The new product documentation portal is here. Check it out now at docs.hitachivantara.com

 

Hitachi Vantara Lumada and Pentaho Documentation

Table Input

Parent article

The Table Input step reads information from a connected database using SQL statements. Basic SQL statements can be generated automatically by clicking the Get SQL select statement button.

AEL considerations

When using the Table Input step with Adaptive Execution Layer, consider the following factors for Hive and Impala database connections, which can affect performance and results.

  • The following options in the step are not supported:
    • Enable Lazy conversion.
    • Execute for each row.
    • Pooling and Clustering database connection options.
  • Structures, arrays, and user-defined data types are not supported.
  • Because of limitations for CDS Powered by Apache Spark in CDH 6.x, AEL does not support Hive or Impala in YARN mode. If you would like specific information, see the Cloudera documentation:
    • When communicating with a Hive metastore, Spark SQL does not respect Sentry ACLs.
    • Using the JDBC Datasource API to access Hive or Impala is not supported.
    • Using the ORC file format is not supported.
    • Reading Hive tables containing data files in the ORC format from Spark applications is not supported. As an alternative, you can use the Parquet data format for columnar data using Impala.
  • You can use Hortonworks to access Hive managed tables in ORC format, as described in Configuring the AEL daemon for the Hive Warehouse Connector on your Hortonworks cluster.
  • You can use AEL with managed tables in Hive to execute joined Table input to Table output transformation steps. However, you must follow a specific workflow for correct data processing. For details, see Using Table input to Table output steps with AEL for managed tables in Hive.
  • If you are using AEL with external tables in Hive, then use the Hadoop input and Hadoop output steps to process tabular data.

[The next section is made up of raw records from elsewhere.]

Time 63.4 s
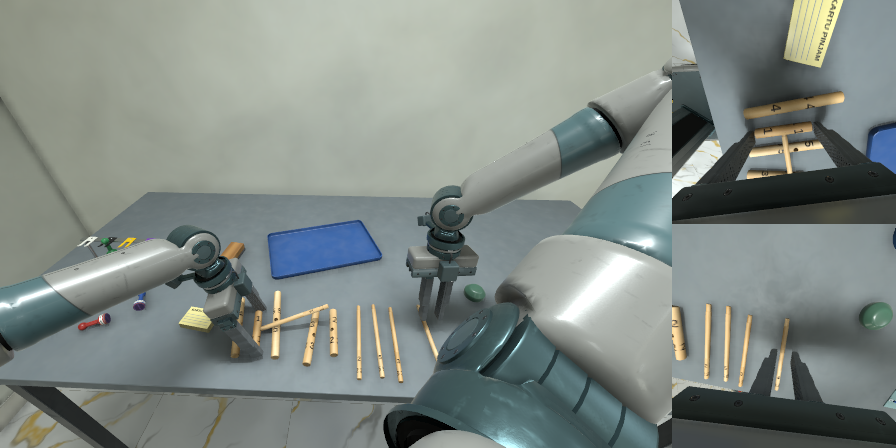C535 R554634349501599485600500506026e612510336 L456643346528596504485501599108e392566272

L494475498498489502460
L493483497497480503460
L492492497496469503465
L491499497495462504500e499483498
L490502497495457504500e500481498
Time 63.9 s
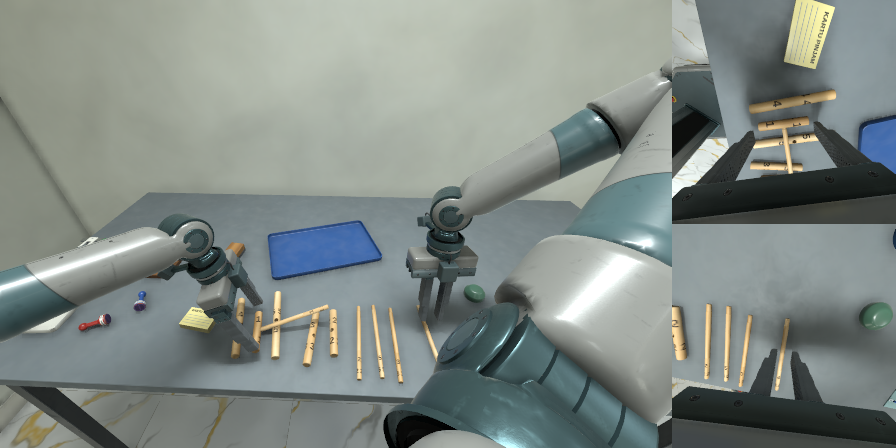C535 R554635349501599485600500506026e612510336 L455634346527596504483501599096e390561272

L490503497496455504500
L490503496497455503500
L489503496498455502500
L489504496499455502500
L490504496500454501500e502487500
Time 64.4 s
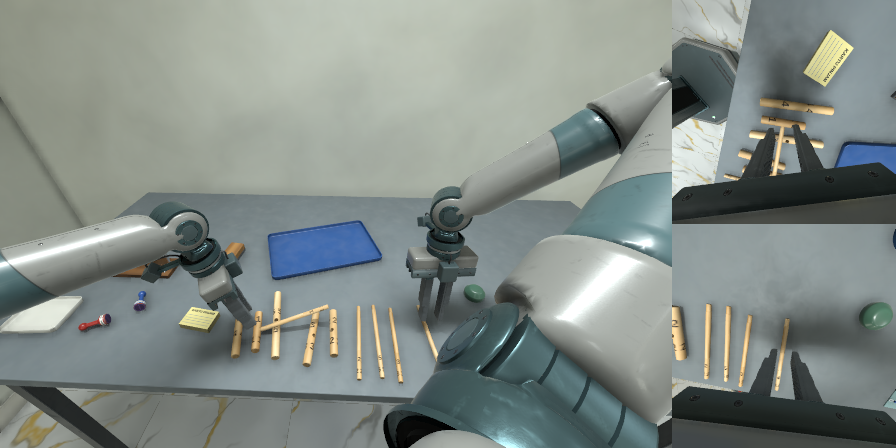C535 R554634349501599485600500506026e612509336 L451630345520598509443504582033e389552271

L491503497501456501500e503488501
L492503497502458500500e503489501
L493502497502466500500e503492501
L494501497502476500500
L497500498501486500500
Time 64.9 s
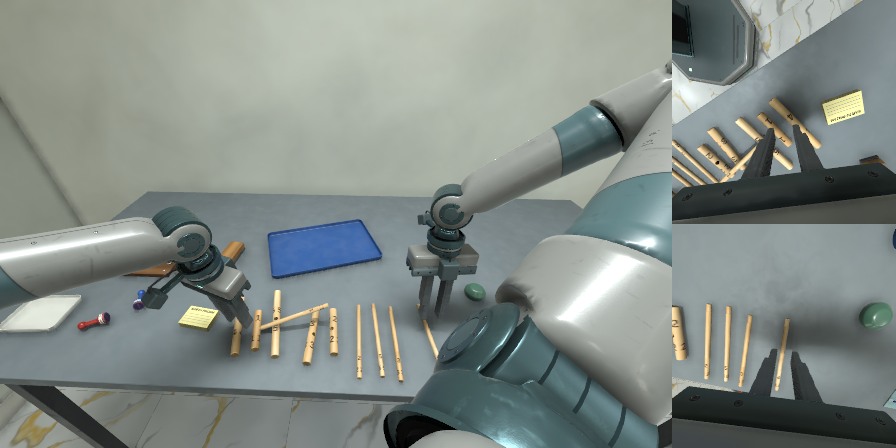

Connect to a Hive database

When using the Table input and Table output steps, you can connect to Hive in one of two ways to achieve the best processing rate for small and large tables within the same cluster:

Connect to an Impala database

We support Impala versions 2.2.x. Before you can use the Table Input step to connect to an Impala database through AEL, you must download and install the Cloudera Impala driver.

Perform the following steps to download and install the Cloudera Impala driver:

Procedure

  1. Stop the AEL daemon.

  2. Go to https://www.cloudera.com/, select Downloads and click Impala JDBC Driver Downloads.

  3. Select Impala JDBC Connector 2.5.42 from the menu and follow the site's instructions for downloading.

    A ZIP file containing the Impala_jdbc_2.5.42 driver is downloaded.
  4. Unzip the impala_jdbc_2.5.42.zip file to a local folder.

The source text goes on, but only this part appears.